Viva Hugo Chavez!:
Venezuelan President Hugo Chavez, the charismatic socialist whose Bolivarian Revolution reduced poverty and galvanized anti-American sentiment across Latin America but left his nation deeply polarized and ever more dependent on oil dollars, died Tuesday in Caracas after a nearly two-year battle with cancer. He was 58.
...Chavez won the lower classes' support by redistributing the nation's vast oil wealth through welfare programs called missions, which set up medical clinics and schools, operated a chain of cut-rate grocery stores, and divvied up nationalized farms and ranches among cooperatives of the impoverished.
Daniel Hellinger, a political science professor at Webster University in St.
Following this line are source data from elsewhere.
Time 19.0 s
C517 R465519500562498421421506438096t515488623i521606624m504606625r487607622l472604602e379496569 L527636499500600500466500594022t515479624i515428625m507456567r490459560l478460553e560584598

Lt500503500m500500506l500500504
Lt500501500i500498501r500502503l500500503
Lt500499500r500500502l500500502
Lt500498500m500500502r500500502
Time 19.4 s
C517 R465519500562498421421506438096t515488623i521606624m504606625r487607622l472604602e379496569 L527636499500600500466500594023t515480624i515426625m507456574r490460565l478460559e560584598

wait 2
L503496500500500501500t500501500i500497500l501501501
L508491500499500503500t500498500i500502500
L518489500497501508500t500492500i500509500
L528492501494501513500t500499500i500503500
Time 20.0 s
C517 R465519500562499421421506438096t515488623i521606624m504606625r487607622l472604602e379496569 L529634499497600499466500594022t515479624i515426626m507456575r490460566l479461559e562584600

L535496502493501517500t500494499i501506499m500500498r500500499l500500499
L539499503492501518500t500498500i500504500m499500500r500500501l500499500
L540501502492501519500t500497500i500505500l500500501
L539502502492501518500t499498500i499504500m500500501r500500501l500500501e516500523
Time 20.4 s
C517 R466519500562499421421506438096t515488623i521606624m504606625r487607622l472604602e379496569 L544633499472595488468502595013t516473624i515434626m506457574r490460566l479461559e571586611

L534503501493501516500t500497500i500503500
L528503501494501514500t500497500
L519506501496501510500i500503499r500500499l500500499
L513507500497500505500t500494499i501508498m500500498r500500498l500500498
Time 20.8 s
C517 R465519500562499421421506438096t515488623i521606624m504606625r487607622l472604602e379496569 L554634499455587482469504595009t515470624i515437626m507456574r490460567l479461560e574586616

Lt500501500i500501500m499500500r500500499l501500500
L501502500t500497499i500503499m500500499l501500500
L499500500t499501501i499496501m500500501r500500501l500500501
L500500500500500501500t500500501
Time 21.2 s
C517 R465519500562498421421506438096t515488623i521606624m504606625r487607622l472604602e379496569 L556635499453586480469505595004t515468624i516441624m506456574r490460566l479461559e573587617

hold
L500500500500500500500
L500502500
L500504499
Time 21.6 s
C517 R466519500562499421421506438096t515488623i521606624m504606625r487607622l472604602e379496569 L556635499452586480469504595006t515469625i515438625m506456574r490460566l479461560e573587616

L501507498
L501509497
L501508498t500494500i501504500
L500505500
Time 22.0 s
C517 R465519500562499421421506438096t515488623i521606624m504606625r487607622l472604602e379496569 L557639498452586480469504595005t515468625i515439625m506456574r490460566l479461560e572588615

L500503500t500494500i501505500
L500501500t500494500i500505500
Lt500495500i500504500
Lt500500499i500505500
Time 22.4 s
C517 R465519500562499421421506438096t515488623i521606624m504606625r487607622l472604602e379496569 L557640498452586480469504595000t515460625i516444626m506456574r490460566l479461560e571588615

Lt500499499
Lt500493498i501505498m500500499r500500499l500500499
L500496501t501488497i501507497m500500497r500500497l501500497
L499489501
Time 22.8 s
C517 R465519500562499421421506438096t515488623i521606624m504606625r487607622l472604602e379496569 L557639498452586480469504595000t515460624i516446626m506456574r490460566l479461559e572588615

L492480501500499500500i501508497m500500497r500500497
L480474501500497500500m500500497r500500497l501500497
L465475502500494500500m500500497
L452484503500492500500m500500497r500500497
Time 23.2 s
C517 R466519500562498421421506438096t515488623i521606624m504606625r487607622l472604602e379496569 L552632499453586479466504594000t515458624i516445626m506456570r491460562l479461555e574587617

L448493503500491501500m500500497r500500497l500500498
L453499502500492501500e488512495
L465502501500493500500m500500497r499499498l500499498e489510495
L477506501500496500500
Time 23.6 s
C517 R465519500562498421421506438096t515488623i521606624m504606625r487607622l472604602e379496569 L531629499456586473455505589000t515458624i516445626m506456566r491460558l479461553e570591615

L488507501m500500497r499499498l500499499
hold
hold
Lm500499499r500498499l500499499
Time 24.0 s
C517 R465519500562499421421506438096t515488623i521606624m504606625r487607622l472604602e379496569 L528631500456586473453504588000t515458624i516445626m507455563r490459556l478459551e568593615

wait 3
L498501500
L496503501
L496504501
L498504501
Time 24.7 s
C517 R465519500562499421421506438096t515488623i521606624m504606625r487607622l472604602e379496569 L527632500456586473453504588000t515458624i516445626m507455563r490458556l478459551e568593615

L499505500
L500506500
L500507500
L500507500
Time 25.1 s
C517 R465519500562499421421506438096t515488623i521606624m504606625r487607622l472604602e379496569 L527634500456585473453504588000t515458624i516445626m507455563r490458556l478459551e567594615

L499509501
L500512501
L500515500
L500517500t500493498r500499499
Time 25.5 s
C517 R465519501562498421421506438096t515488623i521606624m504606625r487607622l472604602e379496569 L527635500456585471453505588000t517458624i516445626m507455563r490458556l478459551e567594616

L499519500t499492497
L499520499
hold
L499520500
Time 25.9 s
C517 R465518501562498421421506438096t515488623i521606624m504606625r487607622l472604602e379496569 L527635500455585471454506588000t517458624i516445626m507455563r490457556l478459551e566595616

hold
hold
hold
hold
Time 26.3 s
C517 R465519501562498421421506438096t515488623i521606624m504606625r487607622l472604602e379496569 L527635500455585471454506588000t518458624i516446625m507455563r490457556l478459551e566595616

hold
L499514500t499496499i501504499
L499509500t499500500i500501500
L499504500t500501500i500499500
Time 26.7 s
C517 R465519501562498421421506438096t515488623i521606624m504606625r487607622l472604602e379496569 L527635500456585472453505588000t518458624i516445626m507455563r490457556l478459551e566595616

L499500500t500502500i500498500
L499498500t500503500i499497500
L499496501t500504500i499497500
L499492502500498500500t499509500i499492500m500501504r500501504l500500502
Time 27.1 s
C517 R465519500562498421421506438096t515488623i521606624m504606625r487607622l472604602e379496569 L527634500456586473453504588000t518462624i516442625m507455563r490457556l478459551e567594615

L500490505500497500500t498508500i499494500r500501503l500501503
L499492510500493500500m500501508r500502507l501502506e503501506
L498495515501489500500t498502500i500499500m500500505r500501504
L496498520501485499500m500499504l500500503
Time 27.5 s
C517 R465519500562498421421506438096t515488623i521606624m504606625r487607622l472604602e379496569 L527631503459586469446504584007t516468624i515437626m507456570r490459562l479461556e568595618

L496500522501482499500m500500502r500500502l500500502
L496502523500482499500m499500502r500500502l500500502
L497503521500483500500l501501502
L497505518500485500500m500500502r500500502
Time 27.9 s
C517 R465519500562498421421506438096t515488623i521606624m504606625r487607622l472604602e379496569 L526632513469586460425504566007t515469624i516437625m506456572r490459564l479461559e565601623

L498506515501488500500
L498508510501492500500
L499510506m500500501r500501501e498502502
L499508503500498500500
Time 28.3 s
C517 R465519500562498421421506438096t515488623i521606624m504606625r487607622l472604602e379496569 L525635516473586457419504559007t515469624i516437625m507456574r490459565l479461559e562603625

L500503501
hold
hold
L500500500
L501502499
Louis, said the welfare programs reduced Venezuela's poverty rate from close to 80% in the 1990s to about 20%, and wiped out illiteracy.
"To millions of poor Venezuelans excluded from meaningful participation in politics, Chavez offered hope for a new kind of democracy that would open doors of government to them," Hellinger said. "However much the system fell short of that aspiration, it was Chavez who gave voice to it."
...Chavez nationalized scores of energy, banking and telecommunications companies in addition to more than 1 million acres of farmland. That caused a steep decline in Venezuelan investment and productivity and made the nation ever more dependent on oil sales.
Despite the vast sums Venezuela collected over the last decade from its energy reserves, Chavez was forced to borrow more than $38 billion from the Chinese in the final years of his presidency to finance his domestic welfare and foreign aid programs. The loans are secured by future commitments to sell oil to Beijing.
"The poor have had more money to spend, but it's come at a great price," said Jeffrey Davidow, a former U.S. ambassador to Venezuela. "The money should have been put to productive use in industry, housing or education. So, in the long run, it hasn't been of much help to Venezuelans."
...In April 2002, rebel military elements led by businessman Pedro Carmona launched a coup attempt against Chavez, who was held prisoner for two days. But loyal officers and legions of poor supporters outside the presidential palace turned the tide. Chavez later blamed the coup on support from President Bush, who seemed to tacitly welcome the uprising.
Within a year, the country was paralyzed by a series of strikes, including one by the state-owned oil company Petroleos de Venezuela after Chavez fired the top management.
Since then, Chavez had led an increasingly polarized nation, using his oratorical skills to outmaneuver his often fragmented, sometimes hapless opposition. In 2004, he easily survived a recall referendum. Two years later he won a landslide reelection, with 63% of the vote.
Rare leader Did not bow to global powers..loved by his people and respected by all. I hope Venezuela can give birth to another good leader to its people.